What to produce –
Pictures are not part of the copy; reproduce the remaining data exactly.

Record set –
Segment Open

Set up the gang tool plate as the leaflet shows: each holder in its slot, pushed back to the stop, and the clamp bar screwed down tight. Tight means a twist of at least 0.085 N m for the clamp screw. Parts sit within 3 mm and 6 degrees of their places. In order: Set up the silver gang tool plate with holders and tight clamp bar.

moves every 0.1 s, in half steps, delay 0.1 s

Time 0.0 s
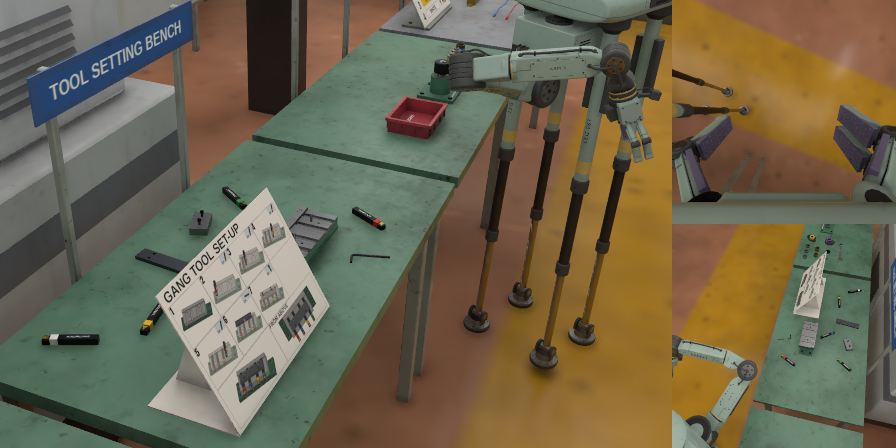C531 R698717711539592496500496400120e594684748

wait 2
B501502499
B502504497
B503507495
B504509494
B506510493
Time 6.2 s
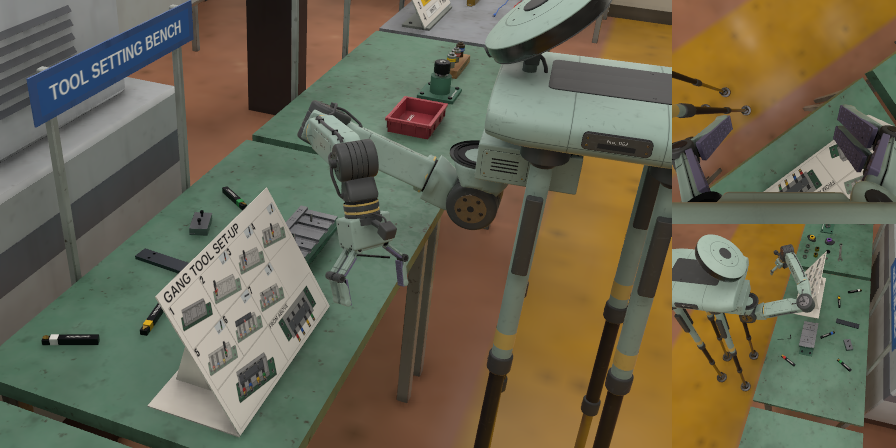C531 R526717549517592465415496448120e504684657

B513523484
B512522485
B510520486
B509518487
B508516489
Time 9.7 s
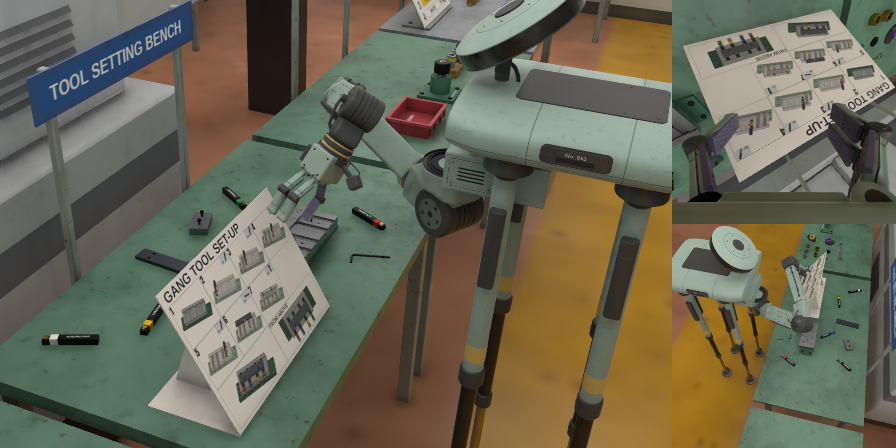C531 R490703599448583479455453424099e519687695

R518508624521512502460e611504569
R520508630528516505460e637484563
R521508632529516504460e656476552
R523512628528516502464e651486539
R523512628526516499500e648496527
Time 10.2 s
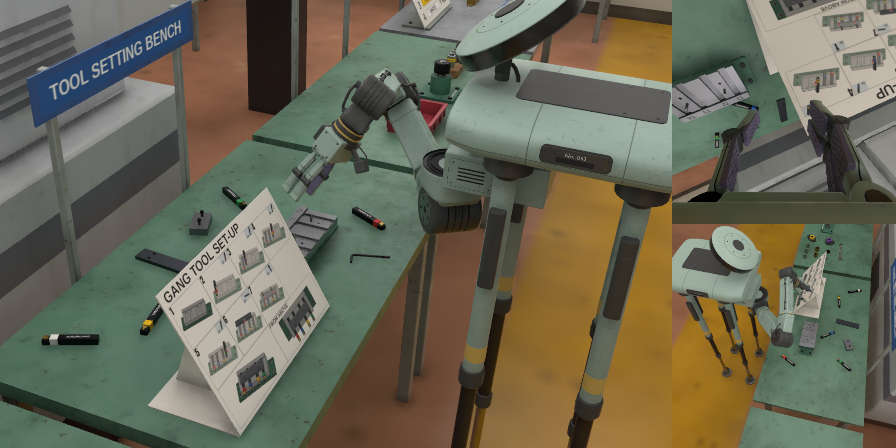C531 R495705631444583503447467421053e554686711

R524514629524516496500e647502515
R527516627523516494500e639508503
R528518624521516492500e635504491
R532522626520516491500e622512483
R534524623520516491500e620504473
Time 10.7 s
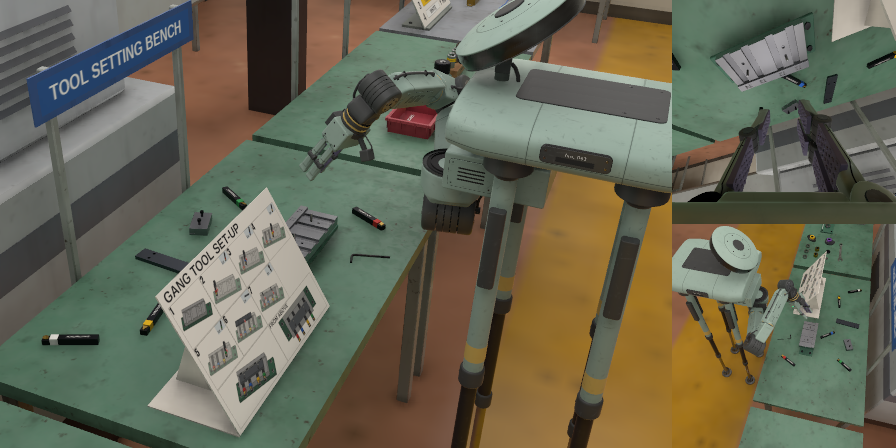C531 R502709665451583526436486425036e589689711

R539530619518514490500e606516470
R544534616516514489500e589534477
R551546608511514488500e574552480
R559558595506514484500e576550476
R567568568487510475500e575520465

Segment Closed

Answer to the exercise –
Set up the gang tool plate as the leaflet shows: each holder in its slot, pushed back to the stop, and the clamp bar screwed down tight. Tight means a twist of at least 0.085 N m for the clamp screw. Parts sit within 3 mm and 6 degrees of their places. In order: Set up the silver gang tool plate with holders and tight clamp bar.

moves every 0.1 s, in half steps, delay 0.1 s

Time 0.0 s
C531 R698717711539592496500496400120e594684748

wait 2
B501502499
B502504497
B503507495
B504509494
B506510493
Time 6.2 s
C531 R526717549517592465415496448120e504684657

B513523484
B512522485
B510520486
B509518487
B508516489
Time 9.7 s
C531 R490703599448583479455453424099e519687695

R518508624521512502460e611504569
R520508630528516505460e637484563
R521508632529516504460e656476552
R523512628528516502464e651486539
R523512628526516499500e648496527
Time 10.2 s
C531 R495705631444583503447467421053e554686711

R524514629524516496500e647502515
R527516627523516494500e639508503
R528518624521516492500e635504491
R532522626520516491500e622512483
R534524623520516491500e620504473
Time 10.7 s
C531 R502709665451583526436486425036e589689711

R539530619518514490500e606516470
R544534616516514489500e589534477
R551546608511514488500e574552480
R559558595506514484500e576550476
R567568568487510475500e575520465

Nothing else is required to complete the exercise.